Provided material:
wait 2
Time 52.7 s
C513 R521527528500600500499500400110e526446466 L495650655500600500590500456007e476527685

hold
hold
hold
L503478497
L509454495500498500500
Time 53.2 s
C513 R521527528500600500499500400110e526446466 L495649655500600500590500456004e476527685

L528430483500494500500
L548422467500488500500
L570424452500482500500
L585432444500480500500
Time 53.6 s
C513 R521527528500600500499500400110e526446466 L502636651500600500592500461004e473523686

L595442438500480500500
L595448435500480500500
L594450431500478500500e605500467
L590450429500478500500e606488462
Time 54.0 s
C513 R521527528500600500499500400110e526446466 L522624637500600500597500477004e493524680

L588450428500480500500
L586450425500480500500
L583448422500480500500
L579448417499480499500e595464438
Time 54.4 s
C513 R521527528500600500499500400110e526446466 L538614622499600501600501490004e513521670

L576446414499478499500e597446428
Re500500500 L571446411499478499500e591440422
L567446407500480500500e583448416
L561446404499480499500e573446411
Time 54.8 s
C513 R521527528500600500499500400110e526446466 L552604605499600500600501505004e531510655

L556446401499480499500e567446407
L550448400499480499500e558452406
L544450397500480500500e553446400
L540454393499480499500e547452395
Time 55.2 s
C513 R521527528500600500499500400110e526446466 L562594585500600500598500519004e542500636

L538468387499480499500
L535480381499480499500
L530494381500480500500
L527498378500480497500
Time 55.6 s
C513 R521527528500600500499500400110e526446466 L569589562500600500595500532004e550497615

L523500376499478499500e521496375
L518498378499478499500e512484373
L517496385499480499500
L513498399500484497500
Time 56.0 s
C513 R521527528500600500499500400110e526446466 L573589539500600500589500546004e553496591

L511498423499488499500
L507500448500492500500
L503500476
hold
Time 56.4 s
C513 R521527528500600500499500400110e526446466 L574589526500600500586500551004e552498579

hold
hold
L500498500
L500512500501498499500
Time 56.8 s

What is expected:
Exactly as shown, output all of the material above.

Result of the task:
wait 2
Time 52.7 s
C513 R521527528500600500499500400110e526446466 L495650655500600500590500456007e476527685

hold
hold
hold
L503478497
L509454495500498500500
Time 53.2 s
C513 R521527528500600500499500400110e526446466 L495649655500600500590500456004e476527685

L528430483500494500500
L548422467500488500500
L570424452500482500500
L585432444500480500500
Time 53.6 s
C513 R521527528500600500499500400110e526446466 L502636651500600500592500461004e473523686

L595442438500480500500
L595448435500480500500
L594450431500478500500e605500467
L590450429500478500500e606488462
Time 54.0 s
C513 R521527528500600500499500400110e526446466 L522624637500600500597500477004e493524680

L588450428500480500500
L586450425500480500500
L583448422500480500500
L579448417499480499500e595464438
Time 54.4 s
C513 R521527528500600500499500400110e526446466 L538614622499600501600501490004e513521670

L576446414499478499500e597446428
Re500500500 L571446411499478499500e591440422
L567446407500480500500e583448416
L561446404499480499500e573446411
Time 54.8 s
C513 R521527528500600500499500400110e526446466 L552604605499600500600501505004e531510655

L556446401499480499500e567446407
L550448400499480499500e558452406
L544450397500480500500e553446400
L540454393499480499500e547452395
Time 55.2 s
C513 R521527528500600500499500400110e526446466 L562594585500600500598500519004e542500636

L538468387499480499500
L535480381499480499500
L530494381500480500500
L527498378500480497500
Time 55.6 s
C513 R521527528500600500499500400110e526446466 L569589562500600500595500532004e550497615

L523500376499478499500e521496375
L518498378499478499500e512484373
L517496385499480499500
L513498399500484497500
Time 56.0 s
C513 R521527528500600500499500400110e526446466 L573589539500600500589500546004e553496591

L511498423499488499500
L507500448500492500500
L503500476
hold
Time 56.4 s
C513 R521527528500600500499500400110e526446466 L574589526500600500586500551004e552498579

hold
hold
L500498500
L500512500501498499500
Time 56.8 s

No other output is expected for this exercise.